В самую, прости господи, клоаку. По цене пражского отеля арендовал тамбур в палатке. То была двухместная палатка, в ней жили, кроме меня, авторы Саша, Серёжа и пицот миллионов муравьёв. А может, сиксильон, я плохо считаю огромные цифры. Три квадратных метра в 27 слоёв, смотрите сами.
И вот. Весь этот дружный коллектив (кроме Саши и Серёжи) на ночь вползал ко мне в спальник и спал, свернувшись в сиксильон калачиков.

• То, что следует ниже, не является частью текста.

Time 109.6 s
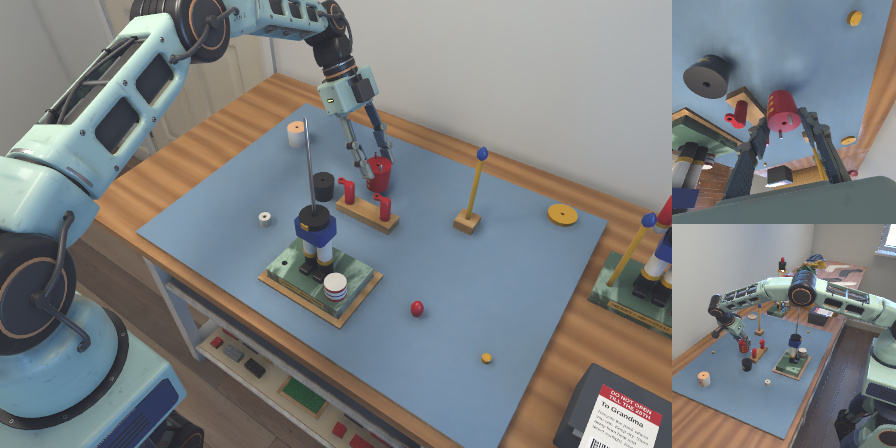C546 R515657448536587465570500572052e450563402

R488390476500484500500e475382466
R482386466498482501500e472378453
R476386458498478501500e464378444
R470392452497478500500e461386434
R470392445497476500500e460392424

Они меня не ели, не унесли и не выбросили в Волгу, хоть могли б. Они гибли дивизиями, если я крутился во сне. Лишь мужественно хрустели на прощанье. Думаю, это бардовская песня воспитала в муравьях презрение к смерти. Или даже тягу к суициду.
Из удобств палатке полагался двухдырный туалет модели «будка над бездной», в пределах прямой слышимости. Товарищи! Эти барды, когда какают, всё равно поют!
⁂
Пока я выживал, Саша стал лауреатом. Вопреки моему божественному аккомпанименту. Понимаете у Саши такой баритон, лауреатский. Женщины с него натурально плачут мокрыми слезами. Саше дали медаль. Меня тоже поймали и обмедалили, как соучастника. Спаси теперь, Господи, мою душу.
Ходил на Гитару, смотрел на Гору, для тех, кто Понимает.
Помню только, было скользко, и третья струна сползла на четверть тона.
Видел живого члена жюри Наташу. Кажется, даже трогал её руками. Красивая и неприятно замужняя. Целовался с известным бардом Леной. Но как-то впопыхах, не вдохновенно.
В общем, хорошо съездил.
⁂
У Сани в Москве дочка. У дочки огромная кухня, на кухне трёхспальный диван. На диване жил я, вокруг меня была еда, в той еде моя погибель.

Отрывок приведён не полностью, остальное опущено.